Code for compared methods #12

AshkanTaghipour · 2023-12-17T04:48:12Z

Hi,
Thank you for your interesting work and in depth analysis.
i would like to ask about possibilty of releaseing the code of compared method in Table. 2

Karine-Huang · 2023-12-19T15:36:26Z

Hi! The compared methods are all from the official repos, and the usages are explained in T2I-CompBench
CLIP code can be found in CLIP_similarity, with the argument "--complex" False for Table 2.
B-CLIP is to use BLIP to generate captions and use CLIP to calculate score.
B-VQA-n is to use the direct prompt as the question without being disentangled.
And the models are also from the official repos, with the same generator as in inference_eval

AshkanTaghipour · 2023-12-28T04:18:17Z

Hi! The compared methods are all from the official repos, and the usages are explained in T2I-CompBench CLIP code can be found in CLIP_similarity, with the argument "--complex" False for Table 2. B-CLIP is to use BLIP to generate captions and use CLIP to calculate score. B-VQA-n is to use the direct prompt as the question without being disentangled. And the models are also from the official repos, with the same generator as in inference_eval

Thank you,
for the BLIP-VQA evaluation, the final accuracy would be the average of the answers in the json file named "vqa_result.json" in "examples/annotation_blip/" directory?

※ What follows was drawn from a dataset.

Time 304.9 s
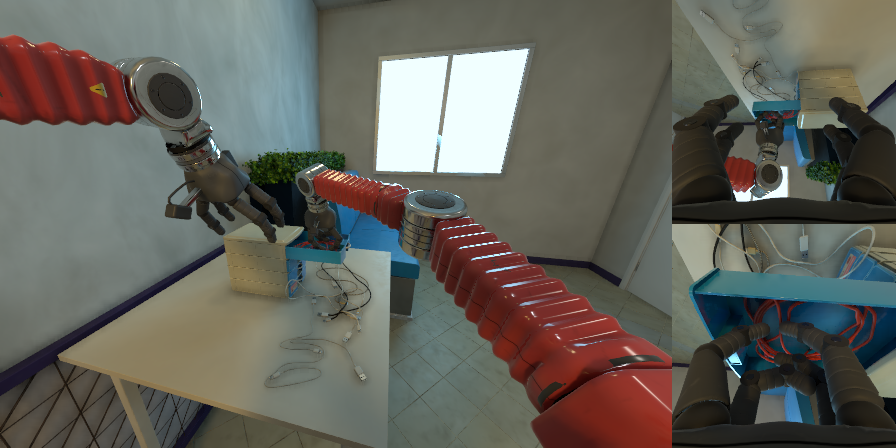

Karine-Huang · 2023-12-28T04:28:59Z

Yes, BLIP-VQA score is the average of the results from "vqa_result.json". We have updated BLIPvqa_eval/BLIP_vqa.py in L#117-120 to complete the calculation of the average. Thank you!

Retr0573 · 2023-12-29T06:46:28Z

Hi! The compared methods are all from the official repos, and the usages are explained in T2I-CompBench CLIP code can be found in CLIP_similarity, with the argument "--complex" False for Table 2. B-CLIP is to use BLIP to generate captions and use CLIP to calculate score. B-VQA-n is to use the direct prompt as the question without being disentangled. And the models are also from the official repos, with the same generator as in inference_eval

Hello! And early Happy New Year! As you said, I can see BVAQ, CLIP, UniDet and MiniGPT-cot eval in your project, but B-CLIP and B-VQA-n are not in the project, right? I just want to check this question and Thank you for this work, it helps a lot!

AshkanTaghipour · 2023-12-30T06:19:55Z

Yes, BLIP-VQA score is the average of the results from "vqa_result.json". We have updated BLIPvqa_eval/BLIP_vqa.py in L#117-120 to complete the calculation of the average. Thank you!

Thank you for your response, for the UniDet evaluation, there is one file ofter evaluation called vqa_result.json, however for the blip there are other files called color_test.json that help to find one to one mapping for the given image and the result, is it possible to add something similar for the UniDet as well?
attached is the vqa_results.json for the UniDet evaluation, and as you know, analysing such a result would be hard while one is working with several generated images per prompt (several seeds)

Karine-Huang · 2024-01-04T12:04:06Z

Yes, BLIP-VQA score is the average of the results from "vqa_result.json". We have updated BLIPvqa_eval/BLIP_vqa.py in L#117-120 to complete the calculation of the average. Thank you!

Thank you for your response, for the UniDet evaluation, there is one file ofter evaluation called vqa_result.json, however for the blip there are other files called color_test.json that help to find one to one mapping for the given image and the result, is it possible to add something similar for the UniDet as well? attached is the vqa_results.json for the UniDet evaluation, and as you know, analysing such a result would be hard while one is working with several generated images per prompt (several seeds)

Hello! The mapping file is added in UniDet_eval/determine_position_for_eval.py, and it will be saved as mapping.json in the same directory of vqa_result.json. Thank you!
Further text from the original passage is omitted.